[PATCH v2] ubi: Replace wear leveling thread with a workqueue

Ezequiel Garcia elezegarcia at gmail.com
Tue Dec 4 06:49:29 EST 2012


Artem,

On Wed, Nov 28, 2012 at 9:18 AM, Ezequiel Garcia <elezegarcia at gmail.com> wrote:
> Since workqueues are cheaper and easier to use we
> should prefer them, unless there's a strong reason to
> prefer threads instead.
>
> This patch replaces the background wear leveling thread
> with a workqueue: one per device, freezable and cpu unbound.
> This is different from having one thread per device
> because each new workqueue doesn't correlate to a new thread.
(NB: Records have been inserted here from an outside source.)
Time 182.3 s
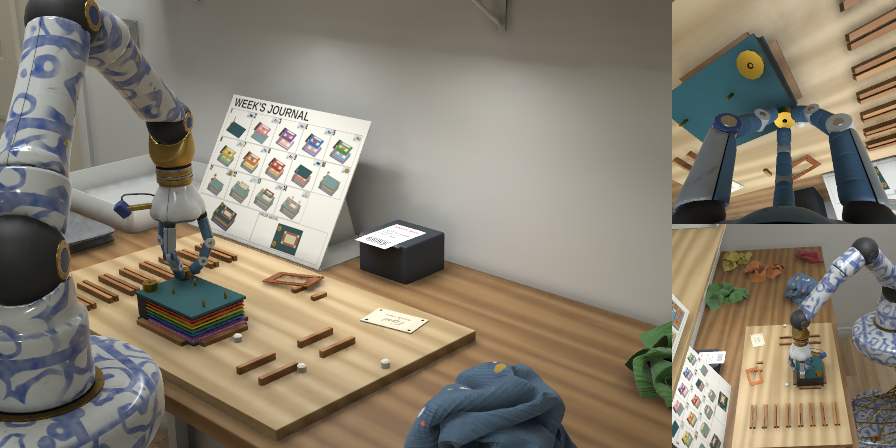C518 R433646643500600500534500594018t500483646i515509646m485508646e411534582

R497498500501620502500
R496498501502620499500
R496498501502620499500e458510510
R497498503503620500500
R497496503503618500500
> However, wear leveling being a background task,
> responsiveness is not the primary goal.
>
> Note that there is still one thread per workqueue
> because freezable workqueues need rescuer threads to live.
>
> Due to lack of real hardware, tests have been performed on
> an emulated environment on nandsim devices.
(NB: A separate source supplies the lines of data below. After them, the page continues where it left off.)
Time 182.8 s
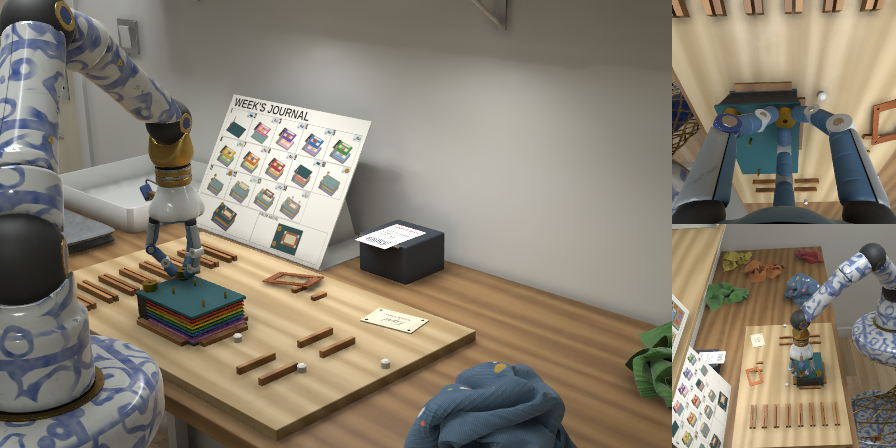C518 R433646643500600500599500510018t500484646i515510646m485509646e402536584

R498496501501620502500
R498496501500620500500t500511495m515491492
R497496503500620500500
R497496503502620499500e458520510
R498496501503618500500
> Some real testing should be done, before merging this patch.
>
> Cc: Artem Bityutskiy <dedekind1 at gmail.com>
> Signed-off-by: Ezequiel Garcia <elezegarcia at gmail.com>
> ---
> Changes from v1:
>  * Being the kthread freezable, now the workqueue is also freezable.
>    This has the side-effect of launching a rescuer thread.
>
>  * Replace 'bgt' -> 'wq' in every symbol
>
>  * Since now we don't have a separate thread, we have to introduce 'wl_failures'
>    to keep track of failures and switch to ro_mode.
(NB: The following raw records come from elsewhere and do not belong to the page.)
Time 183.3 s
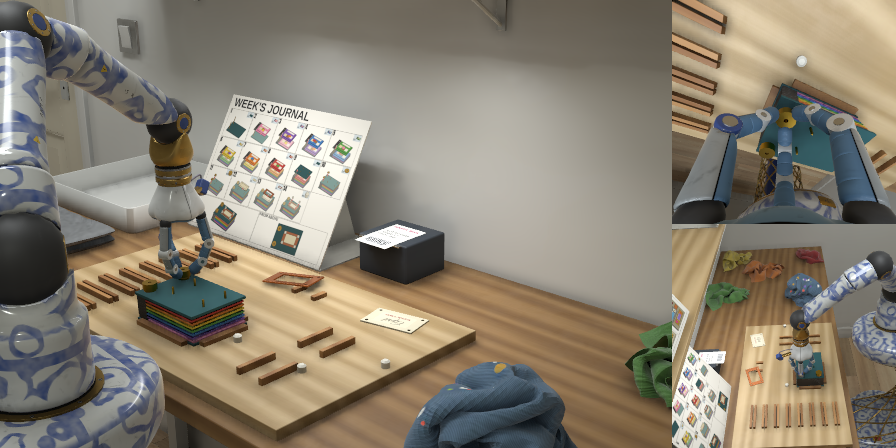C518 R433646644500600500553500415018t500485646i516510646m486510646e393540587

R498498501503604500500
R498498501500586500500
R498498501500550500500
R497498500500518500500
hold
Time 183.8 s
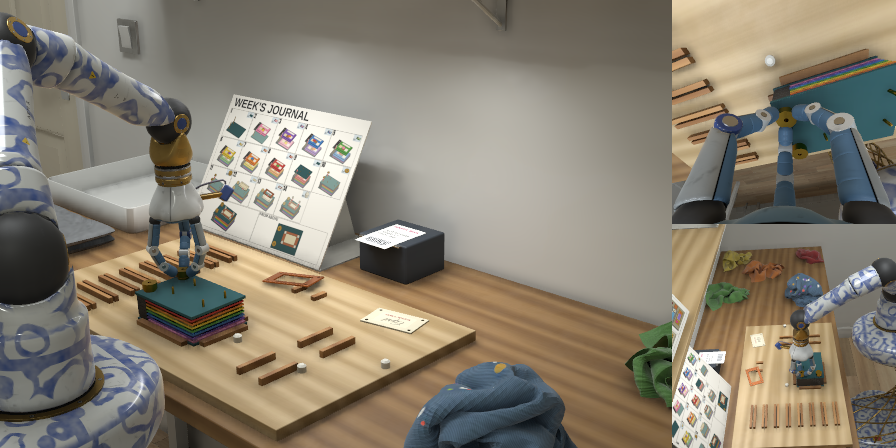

>    Thanks to Shmulik for pointing this out.
>
>  drivers/mtd/ubi/build.c |   40 +++++++++-------------
>  drivers/mtd/ubi/debug.c |   12 +++---
>  drivers/mtd/ubi/debug.h |    6 ++--
>  drivers/mtd/ubi/ubi.h   |   29 +++++++++-------
>  drivers/mtd/ubi/wl.c    |   83 ++++++++++++++++-------------------------------
>  5 files changed, 70 insertions(+), 100 deletions(-)
>
> diff --git a/drivers/mtd/ubi/build.c b/drivers/mtd/ubi/build.c
> index a561335..2b133a7 100644
> --- a/drivers/mtd/ubi/build.c
> +++ b/drivers/mtd/ubi/build.c
> @@ -38,7 +38,7 @@
>  #include <linux/miscdevice.h>
>  #include <linux/mtd/partitions.h>
>  #include <linux/log2.h>
> -#include <linux/kthread.h>
> +#include <linux/workqueue.h>
>  #include <linux/kernel.h>
>  #include <linux/slab.h>
>  #include "ubi.h"
> @@ -135,8 +135,8 @@ static struct device_attribute dev_max_vol_count =
>         __ATTR(max_vol_count, S_IRUGO, dev_attribute_show, NULL);
>  static struct device_attribute dev_min_io_size =
>         __ATTR(min_io_size, S_IRUGO, dev_attribute_show, NULL);
> -static struct device_attribute dev_bgt_enabled =
> -       __ATTR(bgt_enabled, S_IRUGO, dev_attribute_show, NULL);
> +static struct device_attribute dev_wq_enabled =
> +       __ATTR(wq_enabled, S_IRUGO, dev_attribute_show, NULL);
>  static struct device_attribute dev_mtd_num =
>         __ATTR(mtd_num, S_IRUGO, dev_attribute_show, NULL);
>
> @@ -372,8 +372,8 @@ static ssize_t dev_attribute_show(struct device *dev,
>                 ret = sprintf(buf, "%d\n", ubi->vtbl_slots);
>         else if (attr == &dev_min_io_size)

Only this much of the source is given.